Payments were also transferred “despite incomplete required supporting documents.”

Auditors also said that because the procurement was “not highly technical in nature,” the PCG could
have internally handled the procurement. “As such there’s no reason to outsource by commissioning
PITC to handle the job for a fee,” said the AOM.

The AOM said the PCG could have saved P69.2 million if it handled the procurement itself rather than
tap PITC.

The PCG was given 5 days within receipt of the memorandum to reply. The auditors asked that the PCG
submit the lacking documents and status reports, as well as to “stop issuing additional fund transfers
unless the previous projects are completed and delivered.”

No contracts, no bidding

The AOM dated February 11, 2019, involved transactions worth P1.75 billion. These were withdrawn
and parked for transactions which either did not have contracts or did not have biddings.

Auditors flagged 5 obligation requests, or the reservation of money, for the supply and delivery of a twin
engine helicopter, weapons, weapon stations, body gears, and the construction of 7 lighthouses in
Mindanao.

For the equipment, the obligation requests either did not have bidding or no contract was awarded. For
the lighthouse construction, the contract has yet to be signed.

“It appears that the above-mentioned projects were only obligated at the end of CY 2018, just so to
avoid reversion/lapsing of the allotment/funds. Worse, some of the above projects were not yet bidded
out by PCG as of date,” the AOM said.

Auditors said that while heads of requesting offices claimed that the allotments were lawful, the
documents lacked the pertinent details, such as dates of issuances of the Obligation Request and Status
(ORS) and certifications of availability of allotments.
“This practice may constitute circumventing the mentioned law and regulation which may result to
nullity of the obligation and payments," the AOM said.
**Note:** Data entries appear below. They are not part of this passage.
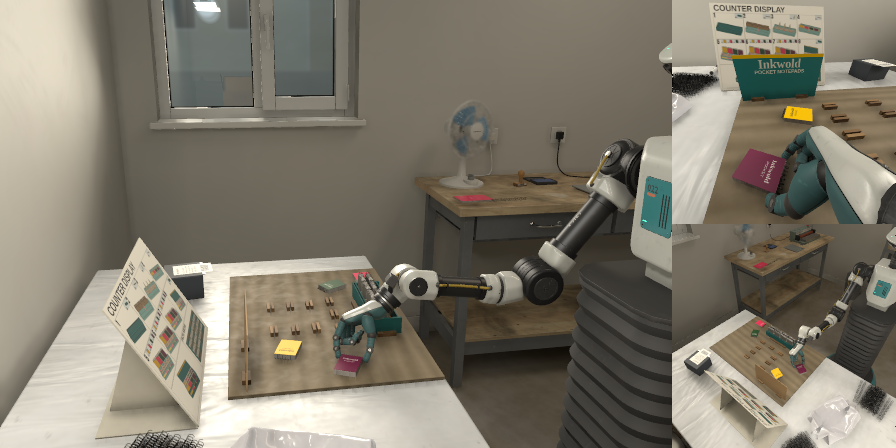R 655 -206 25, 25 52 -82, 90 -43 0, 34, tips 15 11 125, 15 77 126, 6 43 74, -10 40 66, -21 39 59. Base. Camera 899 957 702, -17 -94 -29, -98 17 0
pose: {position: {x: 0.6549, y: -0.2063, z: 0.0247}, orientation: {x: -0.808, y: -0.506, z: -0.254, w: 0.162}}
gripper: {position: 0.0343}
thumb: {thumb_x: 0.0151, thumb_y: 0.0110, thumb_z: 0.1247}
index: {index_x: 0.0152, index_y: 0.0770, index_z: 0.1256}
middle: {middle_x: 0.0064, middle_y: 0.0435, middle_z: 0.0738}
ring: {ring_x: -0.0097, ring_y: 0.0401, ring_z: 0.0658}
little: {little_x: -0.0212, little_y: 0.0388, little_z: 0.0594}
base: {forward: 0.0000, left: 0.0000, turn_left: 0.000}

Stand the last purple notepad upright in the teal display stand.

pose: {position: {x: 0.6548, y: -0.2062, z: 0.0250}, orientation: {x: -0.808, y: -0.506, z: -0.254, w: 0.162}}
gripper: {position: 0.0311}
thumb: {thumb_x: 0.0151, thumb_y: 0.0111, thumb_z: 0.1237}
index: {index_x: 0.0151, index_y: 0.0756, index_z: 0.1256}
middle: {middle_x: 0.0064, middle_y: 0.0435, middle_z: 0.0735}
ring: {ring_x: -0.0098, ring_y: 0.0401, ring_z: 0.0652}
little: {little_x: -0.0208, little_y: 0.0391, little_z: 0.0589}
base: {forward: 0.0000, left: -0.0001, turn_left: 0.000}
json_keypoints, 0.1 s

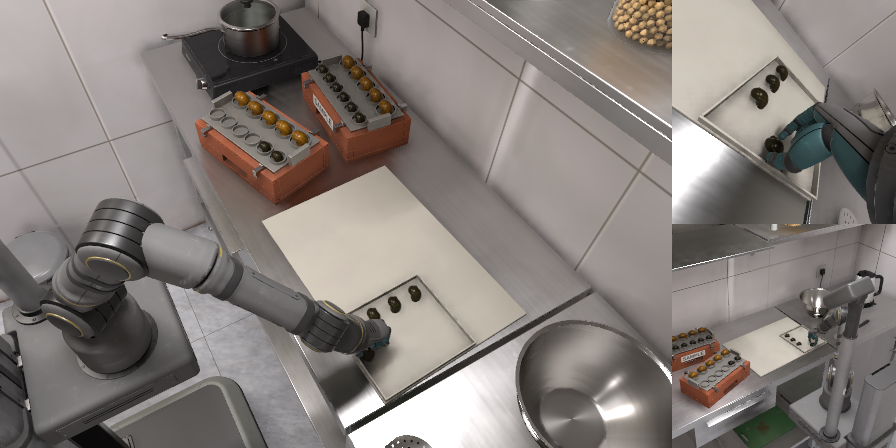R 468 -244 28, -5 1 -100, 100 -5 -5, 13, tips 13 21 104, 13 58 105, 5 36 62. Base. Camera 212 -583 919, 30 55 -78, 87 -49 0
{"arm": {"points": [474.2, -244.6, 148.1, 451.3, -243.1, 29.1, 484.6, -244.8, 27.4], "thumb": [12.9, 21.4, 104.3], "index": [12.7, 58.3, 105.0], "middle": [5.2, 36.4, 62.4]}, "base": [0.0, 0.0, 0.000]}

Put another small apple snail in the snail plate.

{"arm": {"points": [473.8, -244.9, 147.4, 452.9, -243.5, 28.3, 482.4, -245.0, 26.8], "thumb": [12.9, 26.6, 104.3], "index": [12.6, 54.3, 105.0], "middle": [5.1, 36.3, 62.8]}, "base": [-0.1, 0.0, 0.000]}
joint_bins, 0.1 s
Auditors said that incurring obligations without valid claims violate several financial control rules such as
Presidential Decree No. 1177 and the Government Accounting Manual.

Resident auditors gave the PCG 5 days within receipt to comment on the memorandum. They
recommended the agency to “stop the practice of issuing obligations charged to allotments without the
benefit of the approved contract or valid claims documents.”